Por favor me ajudem, sem que seja com palavras e histórias parecidas com a minha que tiveram solução p q eu possa acreditar q realizarei o meu maior sonho!!!
Bjão para todas, é vamos tentar ter fé!
Nali Nunes

Meu e-mail: nalipedroso@bol.com.br

Dalila disse...

Nali,

Sinto muito ver tudo isso, sinto mesmo.
Ouvi falar de um bom médico em Curitiba, meio longe daí, mas ouvi falar muito bem dele na área de fertilização e de tratamentos alternativos aos convencionais.
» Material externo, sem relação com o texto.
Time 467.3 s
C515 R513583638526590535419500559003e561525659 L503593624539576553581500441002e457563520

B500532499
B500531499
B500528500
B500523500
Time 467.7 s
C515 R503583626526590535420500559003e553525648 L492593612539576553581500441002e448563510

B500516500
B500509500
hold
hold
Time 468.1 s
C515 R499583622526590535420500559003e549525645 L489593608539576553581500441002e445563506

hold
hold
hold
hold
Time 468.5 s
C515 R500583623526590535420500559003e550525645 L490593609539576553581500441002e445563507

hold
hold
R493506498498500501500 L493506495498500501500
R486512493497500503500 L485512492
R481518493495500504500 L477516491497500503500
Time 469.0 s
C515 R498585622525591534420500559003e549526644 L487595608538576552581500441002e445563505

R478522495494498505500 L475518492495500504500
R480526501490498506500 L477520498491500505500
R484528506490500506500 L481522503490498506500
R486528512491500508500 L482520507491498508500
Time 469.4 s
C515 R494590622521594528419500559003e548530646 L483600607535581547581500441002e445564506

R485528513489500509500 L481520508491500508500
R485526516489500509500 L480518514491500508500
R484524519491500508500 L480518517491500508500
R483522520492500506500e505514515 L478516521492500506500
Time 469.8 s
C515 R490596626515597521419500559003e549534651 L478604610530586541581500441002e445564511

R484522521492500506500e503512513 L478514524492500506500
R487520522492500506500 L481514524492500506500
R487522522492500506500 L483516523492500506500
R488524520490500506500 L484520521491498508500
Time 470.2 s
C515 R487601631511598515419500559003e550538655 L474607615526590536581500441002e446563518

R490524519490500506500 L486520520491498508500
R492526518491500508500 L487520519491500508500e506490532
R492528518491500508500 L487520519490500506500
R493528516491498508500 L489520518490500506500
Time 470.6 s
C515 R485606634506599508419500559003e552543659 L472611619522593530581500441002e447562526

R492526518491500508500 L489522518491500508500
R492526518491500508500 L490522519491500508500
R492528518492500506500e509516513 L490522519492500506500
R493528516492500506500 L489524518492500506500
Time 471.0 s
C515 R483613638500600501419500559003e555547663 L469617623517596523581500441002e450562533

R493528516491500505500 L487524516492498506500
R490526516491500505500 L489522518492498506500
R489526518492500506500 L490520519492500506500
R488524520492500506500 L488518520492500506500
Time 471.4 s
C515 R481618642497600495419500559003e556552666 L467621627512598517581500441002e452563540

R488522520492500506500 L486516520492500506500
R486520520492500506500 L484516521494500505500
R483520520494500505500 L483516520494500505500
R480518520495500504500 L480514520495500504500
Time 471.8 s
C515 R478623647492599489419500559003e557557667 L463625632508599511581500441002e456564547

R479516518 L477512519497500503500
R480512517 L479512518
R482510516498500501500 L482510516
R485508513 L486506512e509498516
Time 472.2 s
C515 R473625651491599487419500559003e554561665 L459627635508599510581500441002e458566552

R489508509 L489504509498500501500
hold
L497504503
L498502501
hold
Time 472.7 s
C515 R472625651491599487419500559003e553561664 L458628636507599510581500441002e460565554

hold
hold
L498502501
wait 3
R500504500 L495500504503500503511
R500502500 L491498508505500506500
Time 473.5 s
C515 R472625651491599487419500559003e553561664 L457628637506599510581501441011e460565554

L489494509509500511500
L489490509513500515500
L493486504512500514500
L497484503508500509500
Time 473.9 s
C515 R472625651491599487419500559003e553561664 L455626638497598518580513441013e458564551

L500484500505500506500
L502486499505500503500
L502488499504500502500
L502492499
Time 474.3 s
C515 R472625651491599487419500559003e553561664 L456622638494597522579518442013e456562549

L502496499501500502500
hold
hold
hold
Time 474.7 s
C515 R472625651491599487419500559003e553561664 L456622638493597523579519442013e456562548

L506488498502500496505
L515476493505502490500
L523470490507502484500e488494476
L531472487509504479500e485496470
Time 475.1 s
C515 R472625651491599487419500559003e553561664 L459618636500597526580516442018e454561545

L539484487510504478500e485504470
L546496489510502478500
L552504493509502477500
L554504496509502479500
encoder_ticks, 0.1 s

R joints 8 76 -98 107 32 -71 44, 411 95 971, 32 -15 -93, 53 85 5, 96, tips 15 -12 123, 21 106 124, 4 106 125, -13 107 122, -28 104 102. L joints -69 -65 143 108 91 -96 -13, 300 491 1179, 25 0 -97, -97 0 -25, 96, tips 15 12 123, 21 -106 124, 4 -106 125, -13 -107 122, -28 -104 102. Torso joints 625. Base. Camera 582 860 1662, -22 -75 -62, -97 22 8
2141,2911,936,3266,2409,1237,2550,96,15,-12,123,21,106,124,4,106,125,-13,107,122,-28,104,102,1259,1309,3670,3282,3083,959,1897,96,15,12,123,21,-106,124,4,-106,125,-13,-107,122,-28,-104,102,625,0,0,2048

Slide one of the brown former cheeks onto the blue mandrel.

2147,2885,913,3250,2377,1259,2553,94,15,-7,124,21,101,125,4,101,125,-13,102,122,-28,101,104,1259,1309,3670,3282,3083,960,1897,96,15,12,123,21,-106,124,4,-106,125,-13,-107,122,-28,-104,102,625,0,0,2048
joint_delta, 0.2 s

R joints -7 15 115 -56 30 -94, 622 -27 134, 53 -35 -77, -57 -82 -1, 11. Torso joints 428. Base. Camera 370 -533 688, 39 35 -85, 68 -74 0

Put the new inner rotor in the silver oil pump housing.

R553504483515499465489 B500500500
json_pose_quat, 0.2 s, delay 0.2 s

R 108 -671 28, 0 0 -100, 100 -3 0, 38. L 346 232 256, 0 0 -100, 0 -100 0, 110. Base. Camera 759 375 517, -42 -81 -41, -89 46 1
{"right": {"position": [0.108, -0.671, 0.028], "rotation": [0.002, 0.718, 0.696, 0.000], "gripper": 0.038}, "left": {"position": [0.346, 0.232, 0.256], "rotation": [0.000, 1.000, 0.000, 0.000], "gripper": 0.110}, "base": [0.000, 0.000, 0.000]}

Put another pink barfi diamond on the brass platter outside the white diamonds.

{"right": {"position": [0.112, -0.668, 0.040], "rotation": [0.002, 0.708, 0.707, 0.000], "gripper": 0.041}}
Nunca me consultei com ele, mas segue o link para o site dele:

http://www.centrodefertilidade.com.br/index.php

No mais, menina, estarei torcendo muito para dar certo e vc conseguir levar a gravidez até o nascimento de seu bebê. Não se sinta triste ou sozinha, somos muitas e sabemos o que é tudo isso... acho que através da internet conseguimos achar essas pessoas e assim quem sabe conseguir alguma resposta ou alguma solução para nosso problema.
bjs

Anônimo disse...

MENINAS!!!!
ACABEI DE PASSAR PELO MEU 3 ABORTO, AFFFEEEE!!! NEM SEI O QUE FALAR...
MAS, O QUE SEI É QUE TEM SOLUÇÃO QUANDO DEUS ESTÁ A FRENTE DOS PROBLEMAS.
FORÇA, FÉ E PERSISTENCIA. BEIJOS.

Anna disse...

ABORTO RECORRENTE/SEQUENCIAL TEM JEITO.
EU PASSEI POR 2 ABORTOS E O ÚLTIMO FOI AGORA DIA 11/09, ESTAVA COM 8 SEMANAS.
DESCOBRI UM SITE QUE PODE AJUDAR A GENTE!ESTOU COM MUITA ESPERNÇA, MENINAS !!!
www.barini.med.br - (DR. RICARDO BARINI).
LÁ FAZ O EXAME DE CROSS MACH, LIGUEI HOJE 13/09/2010, CUSTA R$ 450. QUEM NÃO PODE PAGAR PODE FAZER OS EXAMES PELA UNICAMP.
O tratamento é oferecido gratuitamente no Ambulatório de Perdas Gestacionais do Centro de Atenção Integral à Saúde da Mulher da Universidade Estadual de Campinas (Unicamp) (Av. Alexander Fleming, 101, Cidade Universitária, Barão Geraldo, Campinas). Informações pelo telefone (19) 3521-9331.